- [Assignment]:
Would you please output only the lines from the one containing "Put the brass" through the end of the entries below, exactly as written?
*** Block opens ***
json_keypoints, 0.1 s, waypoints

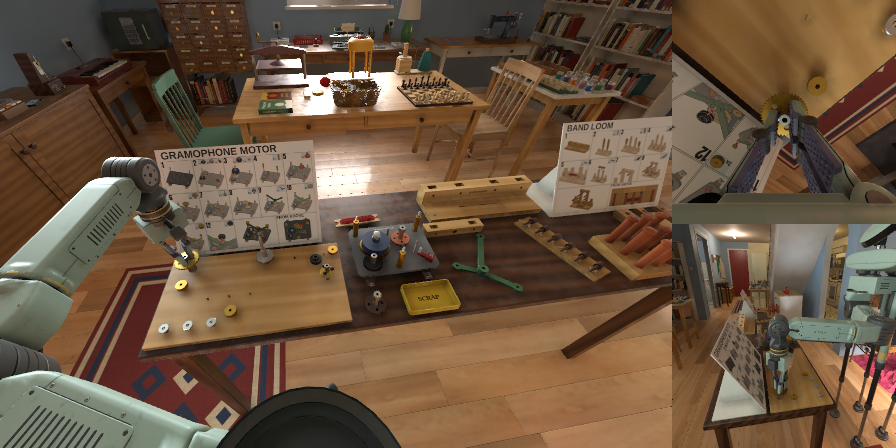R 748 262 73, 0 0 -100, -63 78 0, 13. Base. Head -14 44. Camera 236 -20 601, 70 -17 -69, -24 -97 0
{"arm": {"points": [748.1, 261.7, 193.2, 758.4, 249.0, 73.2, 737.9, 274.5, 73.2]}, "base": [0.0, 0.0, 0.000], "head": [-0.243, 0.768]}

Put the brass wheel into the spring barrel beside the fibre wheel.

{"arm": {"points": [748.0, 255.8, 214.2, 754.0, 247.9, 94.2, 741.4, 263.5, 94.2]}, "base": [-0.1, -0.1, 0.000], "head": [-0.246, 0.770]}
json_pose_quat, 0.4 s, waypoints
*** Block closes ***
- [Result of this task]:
Put the brass wheel into the spring barrel beside the fibre wheel.

{"arm": {"points": [748.0, 255.8, 214.2, 754.0, 247.9, 94.2, 741.4, 263.5, 94.2]}, "base": [-0.1, -0.1, 0.000], "head": [-0.246, 0.770]}
json_pose_quat, 0.4 s, waypoints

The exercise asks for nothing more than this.